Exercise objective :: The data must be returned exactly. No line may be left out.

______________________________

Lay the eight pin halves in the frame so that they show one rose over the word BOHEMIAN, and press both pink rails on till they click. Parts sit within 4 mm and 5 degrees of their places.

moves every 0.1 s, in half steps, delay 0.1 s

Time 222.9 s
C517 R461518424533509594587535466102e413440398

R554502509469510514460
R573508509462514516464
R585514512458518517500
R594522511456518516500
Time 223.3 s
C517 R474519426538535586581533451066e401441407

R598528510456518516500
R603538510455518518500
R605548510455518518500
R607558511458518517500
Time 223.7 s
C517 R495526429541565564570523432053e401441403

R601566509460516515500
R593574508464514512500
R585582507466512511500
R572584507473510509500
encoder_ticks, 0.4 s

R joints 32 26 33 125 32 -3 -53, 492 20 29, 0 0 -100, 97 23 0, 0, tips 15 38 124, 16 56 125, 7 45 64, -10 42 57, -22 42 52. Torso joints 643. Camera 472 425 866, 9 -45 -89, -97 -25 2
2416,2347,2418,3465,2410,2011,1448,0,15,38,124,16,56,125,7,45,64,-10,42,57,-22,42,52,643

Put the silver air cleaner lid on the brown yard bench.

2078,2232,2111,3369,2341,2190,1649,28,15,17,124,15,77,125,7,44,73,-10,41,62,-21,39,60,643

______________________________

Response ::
Lay the eight pin halves in the frame so that they show one rose over the word BOHEMIAN, and press both pink rails on till they click. Parts sit within 4 mm and 5 degrees of their places.

moves every 0.1 s, in half steps, delay 0.1 s

Time 222.9 s
C517 R461518424533509594587535466102e413440398

R554502509469510514460
R573508509462514516464
R585514512458518517500
R594522511456518516500
Time 223.3 s
C517 R474519426538535586581533451066e401441407

R598528510456518516500
R603538510455518518500
R605548510455518518500
R607558511458518517500
Time 223.7 s
C517 R495526429541565564570523432053e401441403

R601566509460516515500
R593574508464514512500
R585582507466512511500
R572584507473510509500
encoder_ticks, 0.4 s

R joints 32 26 33 125 32 -3 -53, 492 20 29, 0 0 -100, 97 23 0, 0, tips 15 38 124, 16 56 125, 7 45 64, -10 42 57, -22 42 52. Torso joints 643. Camera 472 425 866, 9 -45 -89, -97 -25 2
2416,2347,2418,3465,2410,2011,1448,0,15,38,124,16,56,125,7,45,64,-10,42,57,-22,42,52,643

Put the silver air cleaner lid on the brown yard bench.

2078,2232,2111,3369,2341,2190,1649,28,15,17,124,15,77,125,7,44,73,-10,41,62,-21,39,60,643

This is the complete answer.